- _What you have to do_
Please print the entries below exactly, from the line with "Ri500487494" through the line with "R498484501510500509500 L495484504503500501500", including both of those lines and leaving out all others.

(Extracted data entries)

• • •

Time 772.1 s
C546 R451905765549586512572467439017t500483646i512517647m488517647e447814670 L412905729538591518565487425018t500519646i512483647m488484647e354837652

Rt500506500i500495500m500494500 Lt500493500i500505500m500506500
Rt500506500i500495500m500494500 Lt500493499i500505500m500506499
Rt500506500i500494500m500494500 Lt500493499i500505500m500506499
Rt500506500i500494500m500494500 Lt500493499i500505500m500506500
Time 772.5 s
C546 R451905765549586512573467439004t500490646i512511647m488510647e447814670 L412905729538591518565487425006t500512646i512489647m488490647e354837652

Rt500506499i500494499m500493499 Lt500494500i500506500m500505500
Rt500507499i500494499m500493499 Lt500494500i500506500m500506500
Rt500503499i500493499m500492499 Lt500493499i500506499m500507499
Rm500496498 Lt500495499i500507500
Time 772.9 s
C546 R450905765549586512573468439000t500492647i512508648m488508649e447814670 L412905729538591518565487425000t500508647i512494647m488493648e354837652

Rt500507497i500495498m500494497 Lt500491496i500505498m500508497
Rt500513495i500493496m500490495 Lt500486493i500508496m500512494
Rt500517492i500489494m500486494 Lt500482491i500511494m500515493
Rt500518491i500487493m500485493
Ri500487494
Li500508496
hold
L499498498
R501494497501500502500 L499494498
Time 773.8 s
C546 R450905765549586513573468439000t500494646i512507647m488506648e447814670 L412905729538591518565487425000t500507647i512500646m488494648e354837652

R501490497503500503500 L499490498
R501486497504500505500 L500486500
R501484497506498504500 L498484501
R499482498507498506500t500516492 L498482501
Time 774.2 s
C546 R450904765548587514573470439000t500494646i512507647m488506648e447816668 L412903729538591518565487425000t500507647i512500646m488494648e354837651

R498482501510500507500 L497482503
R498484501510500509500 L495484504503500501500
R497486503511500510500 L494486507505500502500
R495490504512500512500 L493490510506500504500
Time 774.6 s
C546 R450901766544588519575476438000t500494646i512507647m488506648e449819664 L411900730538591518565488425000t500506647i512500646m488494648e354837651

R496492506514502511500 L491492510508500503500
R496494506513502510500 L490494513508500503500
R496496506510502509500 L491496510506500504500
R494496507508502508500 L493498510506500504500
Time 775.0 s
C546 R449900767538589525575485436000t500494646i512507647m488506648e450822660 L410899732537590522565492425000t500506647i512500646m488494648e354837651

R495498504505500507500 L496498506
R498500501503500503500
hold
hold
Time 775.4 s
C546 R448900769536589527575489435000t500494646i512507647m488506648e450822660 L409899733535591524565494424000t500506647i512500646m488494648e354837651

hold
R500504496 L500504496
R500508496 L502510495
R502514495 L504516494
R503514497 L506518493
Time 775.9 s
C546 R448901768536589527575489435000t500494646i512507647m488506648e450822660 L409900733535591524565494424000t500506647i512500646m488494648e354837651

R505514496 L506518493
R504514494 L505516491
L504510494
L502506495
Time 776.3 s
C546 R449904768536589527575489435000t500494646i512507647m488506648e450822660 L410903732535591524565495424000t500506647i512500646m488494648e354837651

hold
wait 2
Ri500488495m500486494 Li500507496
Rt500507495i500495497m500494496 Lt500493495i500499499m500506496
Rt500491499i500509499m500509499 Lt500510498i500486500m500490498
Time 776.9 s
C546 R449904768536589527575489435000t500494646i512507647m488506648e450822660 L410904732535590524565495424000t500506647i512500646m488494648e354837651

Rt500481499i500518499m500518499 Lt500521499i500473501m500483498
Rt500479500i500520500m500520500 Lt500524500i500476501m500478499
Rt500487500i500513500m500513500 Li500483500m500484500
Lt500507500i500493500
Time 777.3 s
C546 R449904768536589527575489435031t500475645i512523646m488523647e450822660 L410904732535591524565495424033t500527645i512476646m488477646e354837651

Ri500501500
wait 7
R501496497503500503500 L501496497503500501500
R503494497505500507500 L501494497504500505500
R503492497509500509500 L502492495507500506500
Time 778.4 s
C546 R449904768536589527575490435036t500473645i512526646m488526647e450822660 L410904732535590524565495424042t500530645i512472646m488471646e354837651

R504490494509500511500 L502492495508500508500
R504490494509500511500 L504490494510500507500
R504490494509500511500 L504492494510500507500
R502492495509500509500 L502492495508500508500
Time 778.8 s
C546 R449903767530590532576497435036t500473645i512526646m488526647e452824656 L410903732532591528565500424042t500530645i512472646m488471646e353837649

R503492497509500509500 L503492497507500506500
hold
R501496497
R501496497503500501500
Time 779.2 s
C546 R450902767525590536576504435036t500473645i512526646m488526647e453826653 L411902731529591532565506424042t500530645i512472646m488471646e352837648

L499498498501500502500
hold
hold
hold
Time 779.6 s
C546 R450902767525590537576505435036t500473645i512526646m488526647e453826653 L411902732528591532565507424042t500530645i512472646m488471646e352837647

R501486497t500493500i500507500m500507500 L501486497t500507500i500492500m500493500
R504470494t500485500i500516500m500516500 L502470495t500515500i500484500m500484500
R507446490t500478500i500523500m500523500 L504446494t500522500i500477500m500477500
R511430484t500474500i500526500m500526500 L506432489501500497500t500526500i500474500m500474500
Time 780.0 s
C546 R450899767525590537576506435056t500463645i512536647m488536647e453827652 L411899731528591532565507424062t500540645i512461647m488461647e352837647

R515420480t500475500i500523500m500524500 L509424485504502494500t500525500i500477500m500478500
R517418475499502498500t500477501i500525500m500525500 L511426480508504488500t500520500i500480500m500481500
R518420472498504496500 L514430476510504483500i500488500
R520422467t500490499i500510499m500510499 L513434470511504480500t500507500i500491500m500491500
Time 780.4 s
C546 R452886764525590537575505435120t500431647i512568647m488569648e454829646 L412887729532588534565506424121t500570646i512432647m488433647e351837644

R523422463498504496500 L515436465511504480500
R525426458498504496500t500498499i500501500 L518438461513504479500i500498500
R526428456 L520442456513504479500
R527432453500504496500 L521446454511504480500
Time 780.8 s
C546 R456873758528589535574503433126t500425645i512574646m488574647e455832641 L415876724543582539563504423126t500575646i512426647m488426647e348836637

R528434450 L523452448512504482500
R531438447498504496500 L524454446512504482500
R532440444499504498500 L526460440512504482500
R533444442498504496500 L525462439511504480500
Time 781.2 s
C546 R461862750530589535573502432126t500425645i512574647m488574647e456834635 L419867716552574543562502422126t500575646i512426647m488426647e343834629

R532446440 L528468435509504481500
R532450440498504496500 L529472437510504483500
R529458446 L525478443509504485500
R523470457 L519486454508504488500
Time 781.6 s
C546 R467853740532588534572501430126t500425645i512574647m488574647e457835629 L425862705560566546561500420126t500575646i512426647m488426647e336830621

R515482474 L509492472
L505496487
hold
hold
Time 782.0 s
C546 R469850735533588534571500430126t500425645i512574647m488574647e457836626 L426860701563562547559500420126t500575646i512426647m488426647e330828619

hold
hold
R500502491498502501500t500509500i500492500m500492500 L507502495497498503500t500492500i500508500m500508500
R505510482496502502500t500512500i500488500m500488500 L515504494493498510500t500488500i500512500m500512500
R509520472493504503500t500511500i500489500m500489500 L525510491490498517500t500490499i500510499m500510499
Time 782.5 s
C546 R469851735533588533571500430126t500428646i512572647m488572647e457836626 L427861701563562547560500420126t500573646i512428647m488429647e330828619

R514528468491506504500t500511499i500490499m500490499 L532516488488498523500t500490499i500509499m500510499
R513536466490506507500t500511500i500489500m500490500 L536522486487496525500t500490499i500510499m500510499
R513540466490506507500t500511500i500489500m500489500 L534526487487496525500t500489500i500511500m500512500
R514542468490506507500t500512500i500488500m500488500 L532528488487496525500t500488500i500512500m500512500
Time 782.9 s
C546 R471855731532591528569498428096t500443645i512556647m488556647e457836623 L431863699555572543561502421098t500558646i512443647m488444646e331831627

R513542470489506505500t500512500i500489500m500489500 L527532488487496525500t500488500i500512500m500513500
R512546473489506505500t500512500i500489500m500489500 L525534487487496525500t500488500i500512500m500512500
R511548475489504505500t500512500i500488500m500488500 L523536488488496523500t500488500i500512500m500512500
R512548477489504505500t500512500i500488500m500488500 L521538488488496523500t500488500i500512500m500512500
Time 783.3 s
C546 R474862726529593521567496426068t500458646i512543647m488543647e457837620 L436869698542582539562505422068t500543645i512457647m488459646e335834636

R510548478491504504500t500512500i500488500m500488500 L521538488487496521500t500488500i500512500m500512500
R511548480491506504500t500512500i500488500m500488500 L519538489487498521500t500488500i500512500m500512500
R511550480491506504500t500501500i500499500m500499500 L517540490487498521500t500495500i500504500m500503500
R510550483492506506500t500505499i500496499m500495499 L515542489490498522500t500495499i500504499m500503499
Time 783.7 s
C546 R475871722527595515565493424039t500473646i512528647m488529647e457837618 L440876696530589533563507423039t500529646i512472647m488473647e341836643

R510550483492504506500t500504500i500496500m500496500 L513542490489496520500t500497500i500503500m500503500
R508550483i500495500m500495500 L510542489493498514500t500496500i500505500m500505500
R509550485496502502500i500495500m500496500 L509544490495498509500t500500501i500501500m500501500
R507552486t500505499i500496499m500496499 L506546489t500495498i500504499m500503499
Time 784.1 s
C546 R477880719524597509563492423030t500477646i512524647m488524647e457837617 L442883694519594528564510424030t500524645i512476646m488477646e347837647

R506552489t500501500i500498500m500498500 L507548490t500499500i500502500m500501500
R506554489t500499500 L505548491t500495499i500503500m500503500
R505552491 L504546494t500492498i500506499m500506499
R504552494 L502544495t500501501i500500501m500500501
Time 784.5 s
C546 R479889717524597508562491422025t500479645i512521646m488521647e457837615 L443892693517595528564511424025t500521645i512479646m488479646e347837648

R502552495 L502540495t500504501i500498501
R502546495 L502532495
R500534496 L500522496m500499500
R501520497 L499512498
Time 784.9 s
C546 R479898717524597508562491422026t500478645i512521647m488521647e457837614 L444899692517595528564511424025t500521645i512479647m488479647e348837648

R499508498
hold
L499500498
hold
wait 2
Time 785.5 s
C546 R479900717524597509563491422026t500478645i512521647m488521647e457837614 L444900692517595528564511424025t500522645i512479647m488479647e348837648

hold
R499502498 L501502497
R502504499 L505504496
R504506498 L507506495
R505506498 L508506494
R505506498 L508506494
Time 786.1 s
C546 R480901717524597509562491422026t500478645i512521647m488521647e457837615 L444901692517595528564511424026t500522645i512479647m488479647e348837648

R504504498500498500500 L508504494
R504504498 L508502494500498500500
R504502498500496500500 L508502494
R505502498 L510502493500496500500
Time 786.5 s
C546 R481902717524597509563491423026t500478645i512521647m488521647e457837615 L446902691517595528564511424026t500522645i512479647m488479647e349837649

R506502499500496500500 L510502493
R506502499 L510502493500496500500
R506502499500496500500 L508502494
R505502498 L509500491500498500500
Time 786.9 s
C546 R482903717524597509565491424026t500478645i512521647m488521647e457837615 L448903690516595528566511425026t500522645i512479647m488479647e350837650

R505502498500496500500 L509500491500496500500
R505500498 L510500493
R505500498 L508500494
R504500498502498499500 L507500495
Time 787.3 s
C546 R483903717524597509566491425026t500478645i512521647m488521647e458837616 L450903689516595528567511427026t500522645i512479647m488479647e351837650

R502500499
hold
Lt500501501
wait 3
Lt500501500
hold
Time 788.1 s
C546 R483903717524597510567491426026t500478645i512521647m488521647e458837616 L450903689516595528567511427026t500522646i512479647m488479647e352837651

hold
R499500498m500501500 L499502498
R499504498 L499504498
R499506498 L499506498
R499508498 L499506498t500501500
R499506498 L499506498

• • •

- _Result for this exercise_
Ri500487494
Li500508496
hold
L499498498
R501494497501500502500 L499494498
Time 773.8 s
C546 R450905765549586513573468439000t500494646i512507647m488506648e447814670 L412905729538591518565487425000t500507647i512500646m488494648e354837652

R501490497503500503500 L499490498
R501486497504500505500 L500486500
R501484497506498504500 L498484501
R499482498507498506500t500516492 L498482501
Time 774.2 s
C546 R450904765548587514573470439000t500494646i512507647m488506648e447816668 L412903729538591518565487425000t500507647i512500646m488494648e354837651

R498482501510500507500 L497482503
R498484501510500509500 L495484504503500501500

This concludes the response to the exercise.